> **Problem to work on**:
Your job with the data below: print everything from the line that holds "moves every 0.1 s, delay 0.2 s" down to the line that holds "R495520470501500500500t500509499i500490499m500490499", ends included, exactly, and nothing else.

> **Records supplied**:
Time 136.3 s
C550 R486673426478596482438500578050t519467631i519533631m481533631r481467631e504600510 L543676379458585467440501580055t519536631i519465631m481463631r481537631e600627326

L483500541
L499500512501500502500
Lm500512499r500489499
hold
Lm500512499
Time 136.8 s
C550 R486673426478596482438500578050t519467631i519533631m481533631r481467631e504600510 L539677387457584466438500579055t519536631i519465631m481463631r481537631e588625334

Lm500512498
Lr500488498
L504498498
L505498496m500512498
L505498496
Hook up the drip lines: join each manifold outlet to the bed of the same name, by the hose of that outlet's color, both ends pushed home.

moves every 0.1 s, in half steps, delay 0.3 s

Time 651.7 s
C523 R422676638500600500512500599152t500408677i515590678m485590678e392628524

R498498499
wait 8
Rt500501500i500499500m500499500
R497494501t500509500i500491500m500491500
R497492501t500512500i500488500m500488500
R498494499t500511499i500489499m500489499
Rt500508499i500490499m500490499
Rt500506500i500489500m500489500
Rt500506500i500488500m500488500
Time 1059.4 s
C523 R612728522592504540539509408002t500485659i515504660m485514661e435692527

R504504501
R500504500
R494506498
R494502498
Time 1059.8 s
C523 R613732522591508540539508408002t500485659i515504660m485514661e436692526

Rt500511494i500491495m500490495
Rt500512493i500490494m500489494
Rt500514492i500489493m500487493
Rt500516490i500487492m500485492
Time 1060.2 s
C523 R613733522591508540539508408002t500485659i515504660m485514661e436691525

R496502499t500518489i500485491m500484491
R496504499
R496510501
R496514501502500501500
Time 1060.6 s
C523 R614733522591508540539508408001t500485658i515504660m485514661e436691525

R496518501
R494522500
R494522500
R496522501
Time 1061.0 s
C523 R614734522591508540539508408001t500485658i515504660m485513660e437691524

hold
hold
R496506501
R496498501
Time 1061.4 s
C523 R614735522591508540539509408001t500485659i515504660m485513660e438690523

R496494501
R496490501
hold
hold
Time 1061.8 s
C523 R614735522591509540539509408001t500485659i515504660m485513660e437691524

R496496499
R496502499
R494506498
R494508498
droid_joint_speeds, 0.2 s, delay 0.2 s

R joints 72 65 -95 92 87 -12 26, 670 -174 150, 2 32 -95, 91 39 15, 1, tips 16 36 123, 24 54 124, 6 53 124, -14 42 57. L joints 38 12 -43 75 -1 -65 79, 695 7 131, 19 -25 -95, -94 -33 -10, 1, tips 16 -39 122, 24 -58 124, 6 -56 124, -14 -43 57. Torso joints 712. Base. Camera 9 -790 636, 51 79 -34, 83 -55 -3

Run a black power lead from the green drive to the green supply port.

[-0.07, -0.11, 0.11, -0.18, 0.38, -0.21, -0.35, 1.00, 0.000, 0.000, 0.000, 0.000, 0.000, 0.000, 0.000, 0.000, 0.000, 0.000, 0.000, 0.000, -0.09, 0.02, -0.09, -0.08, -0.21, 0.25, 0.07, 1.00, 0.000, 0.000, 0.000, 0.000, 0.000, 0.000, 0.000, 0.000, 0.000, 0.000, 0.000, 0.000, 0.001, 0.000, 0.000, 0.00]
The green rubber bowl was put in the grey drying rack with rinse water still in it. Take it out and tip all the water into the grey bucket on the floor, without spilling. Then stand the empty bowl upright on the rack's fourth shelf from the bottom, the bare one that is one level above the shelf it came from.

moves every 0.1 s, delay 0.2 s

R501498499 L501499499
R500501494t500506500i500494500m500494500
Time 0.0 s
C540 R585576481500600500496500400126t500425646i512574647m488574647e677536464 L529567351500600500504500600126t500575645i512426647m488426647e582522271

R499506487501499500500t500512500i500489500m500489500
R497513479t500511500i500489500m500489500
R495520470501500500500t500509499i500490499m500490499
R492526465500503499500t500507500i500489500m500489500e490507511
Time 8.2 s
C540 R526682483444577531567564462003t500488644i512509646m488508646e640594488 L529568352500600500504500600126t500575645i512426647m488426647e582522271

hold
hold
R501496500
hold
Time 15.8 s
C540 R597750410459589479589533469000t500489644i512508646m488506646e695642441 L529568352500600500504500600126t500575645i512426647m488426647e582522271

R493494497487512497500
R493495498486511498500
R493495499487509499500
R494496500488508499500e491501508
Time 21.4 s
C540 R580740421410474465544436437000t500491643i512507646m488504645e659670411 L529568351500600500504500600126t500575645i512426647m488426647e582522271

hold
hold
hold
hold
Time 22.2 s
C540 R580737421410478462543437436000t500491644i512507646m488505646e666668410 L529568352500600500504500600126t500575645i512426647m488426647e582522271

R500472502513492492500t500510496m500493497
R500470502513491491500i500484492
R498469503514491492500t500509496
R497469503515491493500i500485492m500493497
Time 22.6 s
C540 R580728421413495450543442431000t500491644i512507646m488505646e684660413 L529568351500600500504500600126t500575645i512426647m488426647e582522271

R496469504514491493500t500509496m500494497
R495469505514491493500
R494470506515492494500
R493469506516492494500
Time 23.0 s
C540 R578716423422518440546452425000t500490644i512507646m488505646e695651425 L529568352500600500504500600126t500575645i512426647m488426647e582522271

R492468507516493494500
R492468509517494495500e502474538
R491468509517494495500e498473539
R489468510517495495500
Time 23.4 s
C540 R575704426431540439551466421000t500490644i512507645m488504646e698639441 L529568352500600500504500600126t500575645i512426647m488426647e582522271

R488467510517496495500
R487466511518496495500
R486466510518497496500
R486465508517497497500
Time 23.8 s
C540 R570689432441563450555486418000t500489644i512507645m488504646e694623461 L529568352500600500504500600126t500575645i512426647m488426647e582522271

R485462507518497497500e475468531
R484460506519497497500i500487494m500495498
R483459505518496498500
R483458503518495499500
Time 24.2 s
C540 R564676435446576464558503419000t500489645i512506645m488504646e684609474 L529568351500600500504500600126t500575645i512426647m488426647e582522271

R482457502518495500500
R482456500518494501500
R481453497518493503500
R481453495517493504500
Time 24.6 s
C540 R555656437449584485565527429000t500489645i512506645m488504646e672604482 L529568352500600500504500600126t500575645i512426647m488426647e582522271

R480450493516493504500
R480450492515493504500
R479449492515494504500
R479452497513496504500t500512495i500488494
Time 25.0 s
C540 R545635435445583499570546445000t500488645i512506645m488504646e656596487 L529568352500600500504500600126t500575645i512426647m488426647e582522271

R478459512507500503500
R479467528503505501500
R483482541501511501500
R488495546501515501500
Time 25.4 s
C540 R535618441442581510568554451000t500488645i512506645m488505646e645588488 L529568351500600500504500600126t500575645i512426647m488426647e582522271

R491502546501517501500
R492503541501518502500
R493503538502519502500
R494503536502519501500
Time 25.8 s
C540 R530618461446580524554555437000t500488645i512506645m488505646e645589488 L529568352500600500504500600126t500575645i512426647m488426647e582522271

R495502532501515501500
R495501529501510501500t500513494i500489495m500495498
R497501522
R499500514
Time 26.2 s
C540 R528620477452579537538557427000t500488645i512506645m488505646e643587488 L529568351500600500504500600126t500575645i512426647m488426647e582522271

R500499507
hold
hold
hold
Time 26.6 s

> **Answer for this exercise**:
moves every 0.1 s, delay 0.2 s

R501498499 L501499499
R500501494t500506500i500494500m500494500
Time 0.0 s
C540 R585576481500600500496500400126t500425646i512574647m488574647e677536464 L529567351500600500504500600126t500575645i512426647m488426647e582522271

R499506487501499500500t500512500i500489500m500489500
R497513479t500511500i500489500m500489500
R495520470501500500500t500509499i500490499m500490499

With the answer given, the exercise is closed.